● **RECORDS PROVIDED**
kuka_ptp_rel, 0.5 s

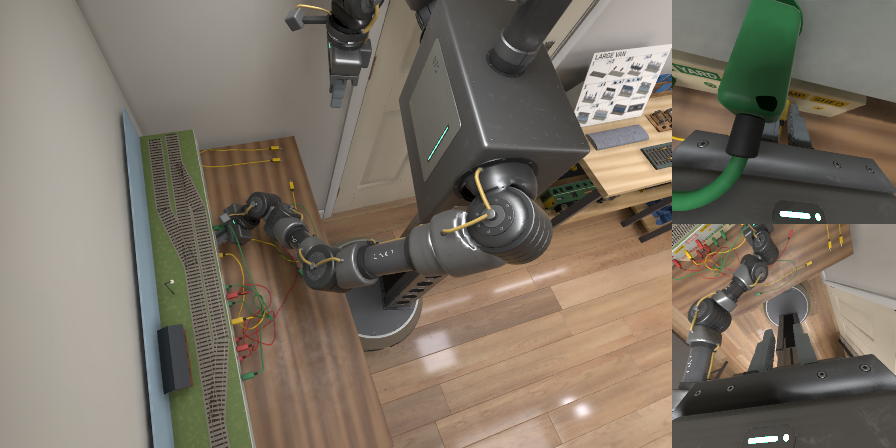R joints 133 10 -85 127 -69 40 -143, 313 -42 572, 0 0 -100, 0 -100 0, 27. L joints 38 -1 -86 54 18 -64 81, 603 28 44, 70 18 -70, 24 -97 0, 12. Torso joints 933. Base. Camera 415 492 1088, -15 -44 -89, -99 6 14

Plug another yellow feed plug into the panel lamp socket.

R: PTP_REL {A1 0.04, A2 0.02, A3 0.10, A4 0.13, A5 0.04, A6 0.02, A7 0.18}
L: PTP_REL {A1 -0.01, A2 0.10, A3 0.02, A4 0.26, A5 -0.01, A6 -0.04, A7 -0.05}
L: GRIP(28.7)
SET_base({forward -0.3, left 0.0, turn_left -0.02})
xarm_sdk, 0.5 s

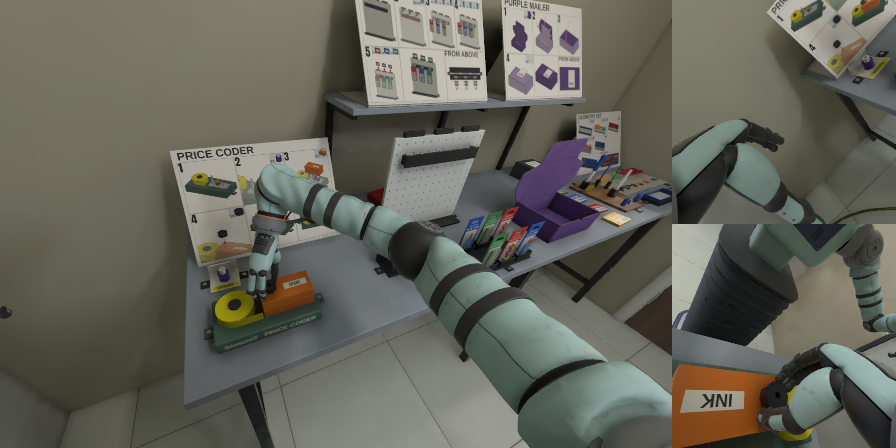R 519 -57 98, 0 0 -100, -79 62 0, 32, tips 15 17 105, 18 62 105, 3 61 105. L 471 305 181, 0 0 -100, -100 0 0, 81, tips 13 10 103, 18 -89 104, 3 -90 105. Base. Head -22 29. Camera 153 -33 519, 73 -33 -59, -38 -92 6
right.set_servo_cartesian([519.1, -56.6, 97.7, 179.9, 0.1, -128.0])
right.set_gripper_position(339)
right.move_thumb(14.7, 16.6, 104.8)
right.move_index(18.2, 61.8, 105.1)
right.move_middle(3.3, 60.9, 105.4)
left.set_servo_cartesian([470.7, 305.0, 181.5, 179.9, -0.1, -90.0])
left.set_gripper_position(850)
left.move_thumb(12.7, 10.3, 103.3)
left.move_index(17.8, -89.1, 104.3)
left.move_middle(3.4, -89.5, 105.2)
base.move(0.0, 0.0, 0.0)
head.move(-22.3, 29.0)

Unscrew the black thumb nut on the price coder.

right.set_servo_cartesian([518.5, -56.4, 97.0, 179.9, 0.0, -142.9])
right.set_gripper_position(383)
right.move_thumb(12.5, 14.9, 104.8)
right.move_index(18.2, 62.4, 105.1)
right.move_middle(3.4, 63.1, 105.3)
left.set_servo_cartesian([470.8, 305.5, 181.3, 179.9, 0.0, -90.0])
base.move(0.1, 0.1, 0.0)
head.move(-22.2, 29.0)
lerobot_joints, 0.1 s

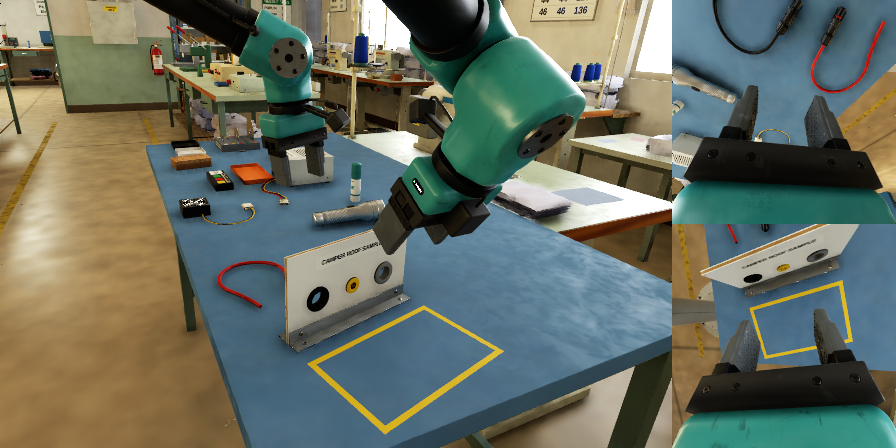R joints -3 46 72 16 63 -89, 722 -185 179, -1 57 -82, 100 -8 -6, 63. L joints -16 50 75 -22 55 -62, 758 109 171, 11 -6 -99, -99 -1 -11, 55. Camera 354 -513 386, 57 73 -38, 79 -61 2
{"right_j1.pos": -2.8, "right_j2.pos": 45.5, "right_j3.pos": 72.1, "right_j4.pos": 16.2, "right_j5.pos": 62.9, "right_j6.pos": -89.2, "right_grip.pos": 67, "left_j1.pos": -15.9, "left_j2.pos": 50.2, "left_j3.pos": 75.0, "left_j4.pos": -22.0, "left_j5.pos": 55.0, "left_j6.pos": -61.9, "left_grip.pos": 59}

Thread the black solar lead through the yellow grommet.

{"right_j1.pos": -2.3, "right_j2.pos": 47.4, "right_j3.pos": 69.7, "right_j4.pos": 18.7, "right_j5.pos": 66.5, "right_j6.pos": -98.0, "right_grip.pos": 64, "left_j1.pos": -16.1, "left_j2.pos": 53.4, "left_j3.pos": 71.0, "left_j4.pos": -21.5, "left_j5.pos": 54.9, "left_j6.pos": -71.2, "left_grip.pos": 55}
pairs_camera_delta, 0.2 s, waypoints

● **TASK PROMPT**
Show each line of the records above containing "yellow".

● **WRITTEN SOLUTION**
Plug another yellow feed plug into the panel lamp socket.
Thread the black solar lead through the yellow grommet.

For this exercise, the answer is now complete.